A baby girl born with HIV has reportedly been cured of the infection after undergoing drug therapy.
The little girl from Mississippi is now two-and-a-half years old, and researchers claim she has no sign of the virus a year after coming off medication.
Her doctors say more testing now needs to be done to see if the treatment would have the same effect on other children.
The little girl was treated with a cocktail of commonly-used HIV drugs after she was born in a rural hospital to a HIV-positive mum. Her mother had only just received her diagnosis, and had not undergone any prenatal HIV treatment, leaving her baby at a high risk of infection.
The little girl was transferred to the University of Mississippi Medical Centre in Jackson after her birth, and at just 30-hours old and before lab tests had even confirmed she was HIV positive, she was given drugs to fight the virus.
Under the care of paediatric HIV specialist Dr Hannah Gay, the girl's immune system responded, and tests undertaken 29 days after her birth could not detect the virus.
The little girl continued the medication for 18 months, but stopped attending appointments for around 10 months, when her mother said she was not given any treatment.
When she resumed treatment with Dr Gay, standard blood tests and tests for HIV-specific antibodies all came back negative.
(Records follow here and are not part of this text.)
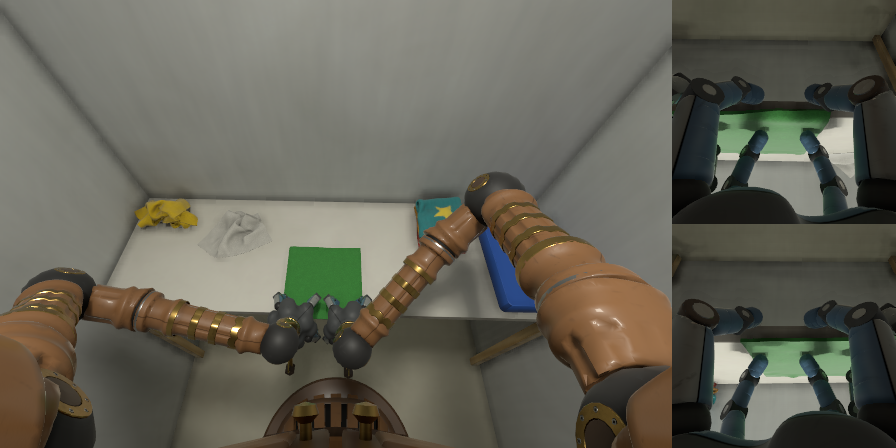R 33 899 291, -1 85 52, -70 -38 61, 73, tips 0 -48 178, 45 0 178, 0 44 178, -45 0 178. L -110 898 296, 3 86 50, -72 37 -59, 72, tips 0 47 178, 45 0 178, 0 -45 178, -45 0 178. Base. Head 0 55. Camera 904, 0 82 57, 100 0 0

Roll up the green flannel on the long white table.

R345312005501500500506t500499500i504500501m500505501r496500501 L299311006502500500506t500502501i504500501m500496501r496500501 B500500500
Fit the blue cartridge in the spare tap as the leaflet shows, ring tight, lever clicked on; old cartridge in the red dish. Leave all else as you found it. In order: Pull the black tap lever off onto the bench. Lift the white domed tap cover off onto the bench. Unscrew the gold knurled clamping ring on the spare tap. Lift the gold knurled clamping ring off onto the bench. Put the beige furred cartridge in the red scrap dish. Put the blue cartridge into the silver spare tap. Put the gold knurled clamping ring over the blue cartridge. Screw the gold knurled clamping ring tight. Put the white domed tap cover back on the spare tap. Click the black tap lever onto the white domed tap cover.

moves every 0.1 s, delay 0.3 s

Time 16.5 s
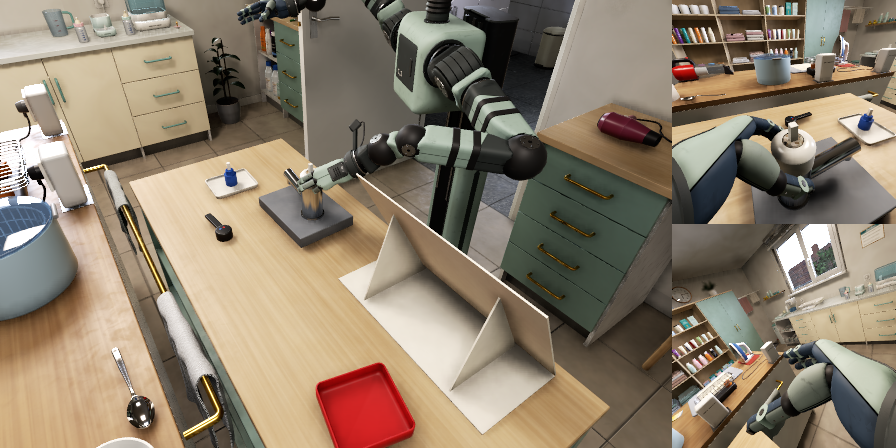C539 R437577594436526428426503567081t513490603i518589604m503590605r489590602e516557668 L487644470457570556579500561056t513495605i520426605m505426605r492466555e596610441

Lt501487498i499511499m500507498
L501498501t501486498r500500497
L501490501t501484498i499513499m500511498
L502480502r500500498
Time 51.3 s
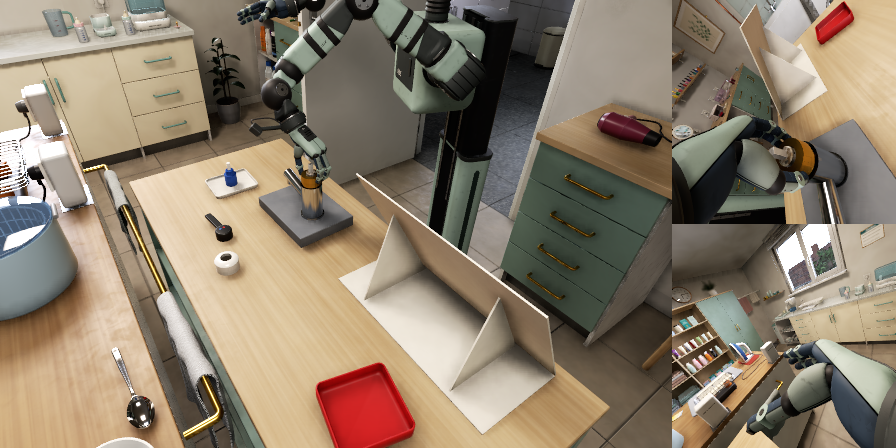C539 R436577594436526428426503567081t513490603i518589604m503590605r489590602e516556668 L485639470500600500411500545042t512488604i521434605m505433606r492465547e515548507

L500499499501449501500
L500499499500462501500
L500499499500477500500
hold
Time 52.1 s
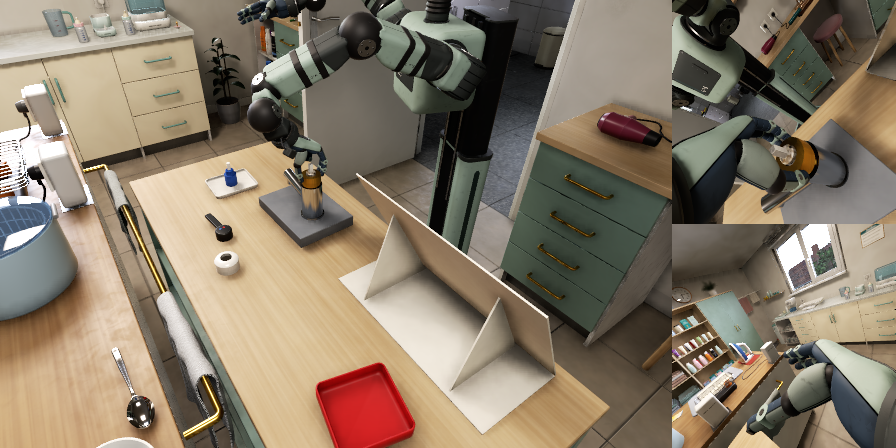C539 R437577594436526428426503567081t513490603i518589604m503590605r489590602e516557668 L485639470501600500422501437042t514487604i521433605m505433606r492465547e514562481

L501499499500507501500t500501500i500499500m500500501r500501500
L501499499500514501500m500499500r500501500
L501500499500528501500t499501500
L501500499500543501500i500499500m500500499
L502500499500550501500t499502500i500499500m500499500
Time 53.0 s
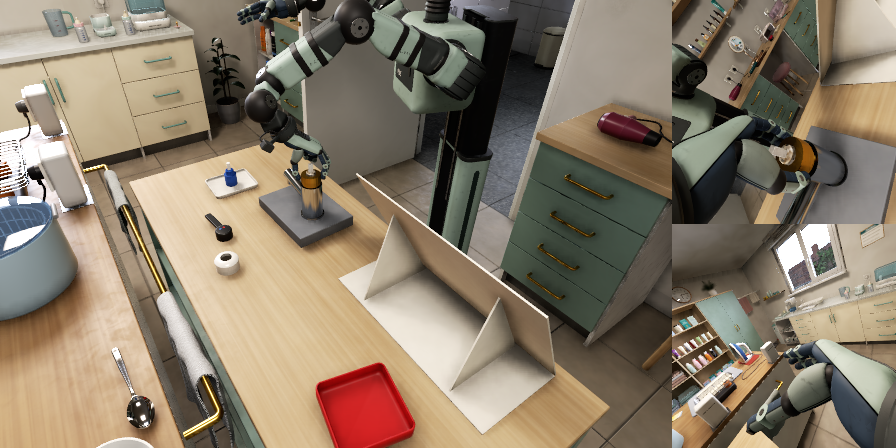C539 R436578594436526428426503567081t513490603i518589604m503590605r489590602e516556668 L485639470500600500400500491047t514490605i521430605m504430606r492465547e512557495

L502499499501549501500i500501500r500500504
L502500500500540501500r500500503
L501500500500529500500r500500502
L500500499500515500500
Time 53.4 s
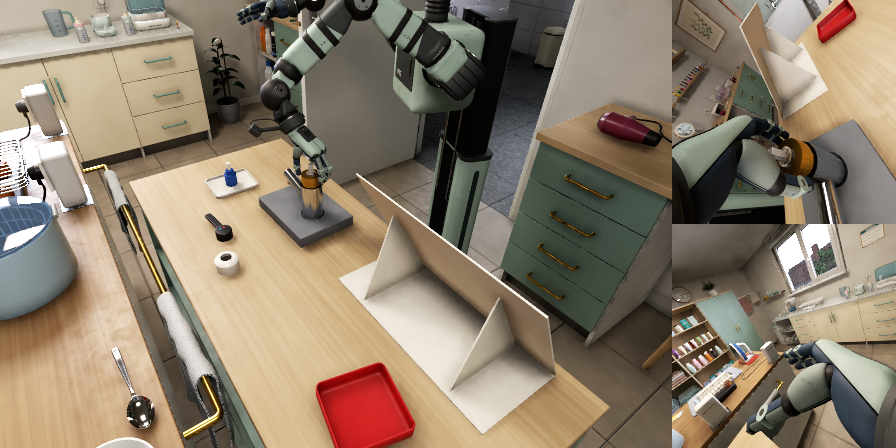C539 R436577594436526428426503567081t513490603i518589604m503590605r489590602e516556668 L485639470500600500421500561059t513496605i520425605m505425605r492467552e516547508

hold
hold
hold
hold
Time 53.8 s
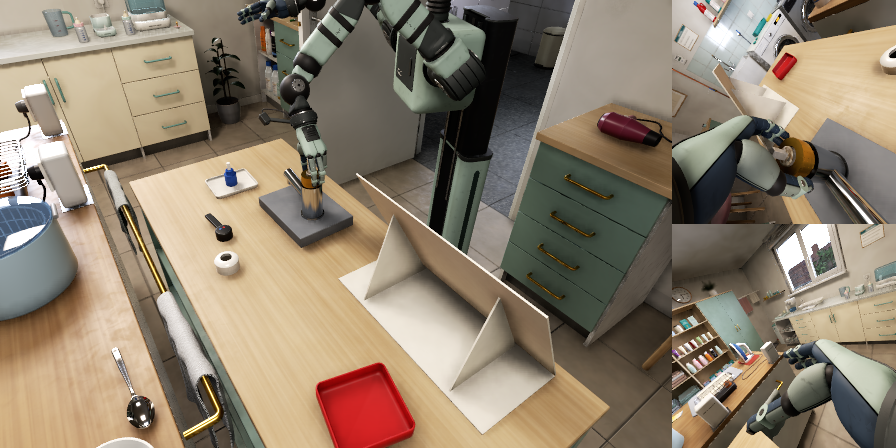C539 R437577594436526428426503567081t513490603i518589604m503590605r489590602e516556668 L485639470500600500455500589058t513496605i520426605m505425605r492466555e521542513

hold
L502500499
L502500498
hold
Dr Gay said she knew at that point that she was 'dealing with a very unusual case'.
Sky News reports that the little girl's case could herald changes in the way high-risk babies are treated, and could even lead to cure for HIV in children.
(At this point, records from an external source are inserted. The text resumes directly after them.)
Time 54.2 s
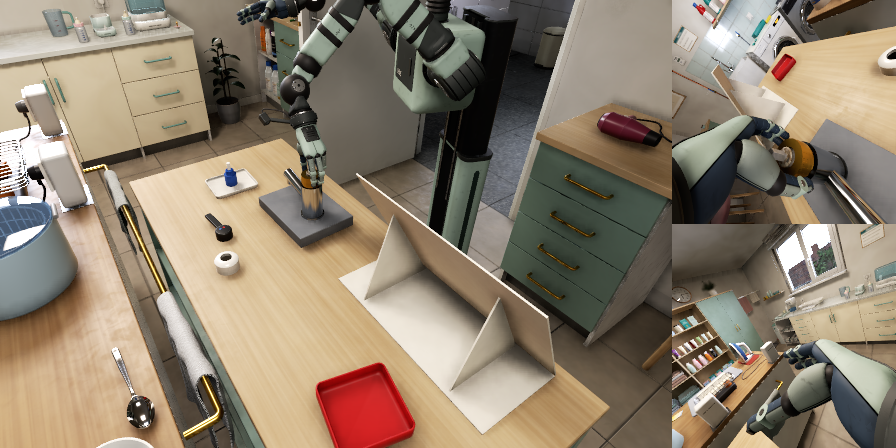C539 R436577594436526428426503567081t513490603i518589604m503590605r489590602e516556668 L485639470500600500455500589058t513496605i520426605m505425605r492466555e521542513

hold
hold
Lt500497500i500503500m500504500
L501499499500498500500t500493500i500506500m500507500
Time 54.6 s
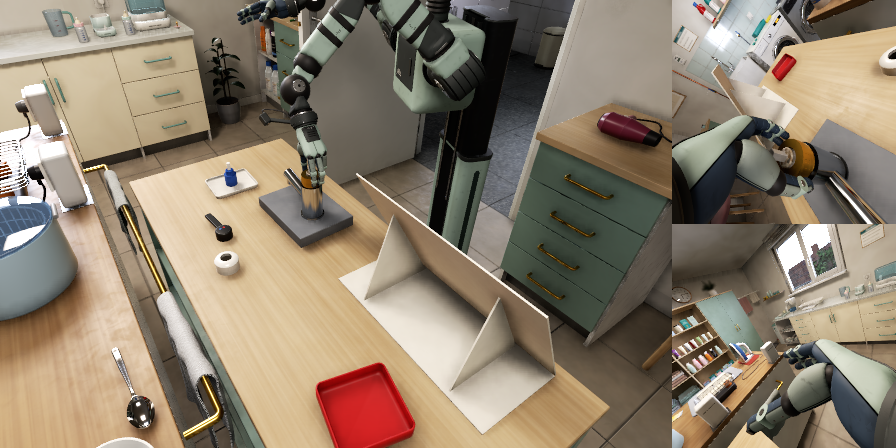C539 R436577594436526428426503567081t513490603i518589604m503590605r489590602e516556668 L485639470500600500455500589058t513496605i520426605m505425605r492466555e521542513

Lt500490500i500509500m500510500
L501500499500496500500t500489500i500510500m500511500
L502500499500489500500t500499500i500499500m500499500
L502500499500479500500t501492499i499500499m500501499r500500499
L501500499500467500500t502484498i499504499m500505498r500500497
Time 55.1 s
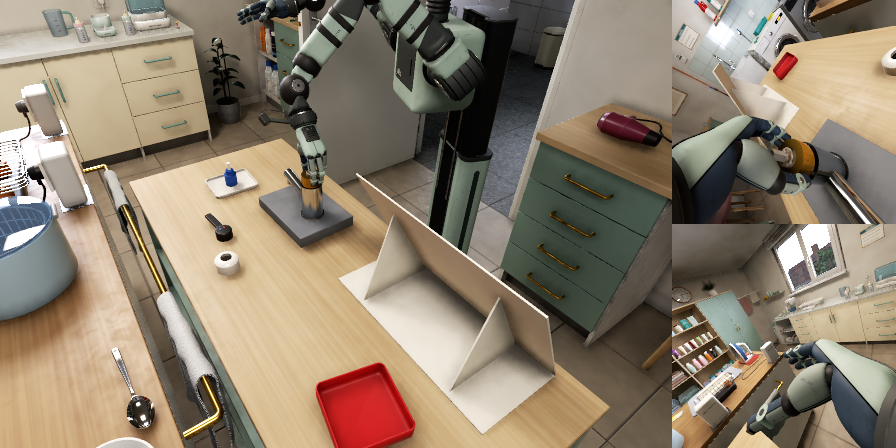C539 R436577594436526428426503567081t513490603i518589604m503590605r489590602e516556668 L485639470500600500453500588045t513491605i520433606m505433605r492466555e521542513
Virologist Dr Deborah Persaud from the Johns Hopkins University in Baltimore said that the child's recovery was 'proof of concept that HIV can be potentially curable in infants'.
Dr Persaud was presenting the findings at the Retroviruses and Opportunistic Infections conference in Atlanta.
If the little girl stays free of HIV, she will be only the second reported case of recovery from the virus. The other person is Timothy Ray Brown, whose infection was eradicated via leukaemia treatment and a stem cell transplant from a donor with a rare genetic mutation which resisted the HIV infection.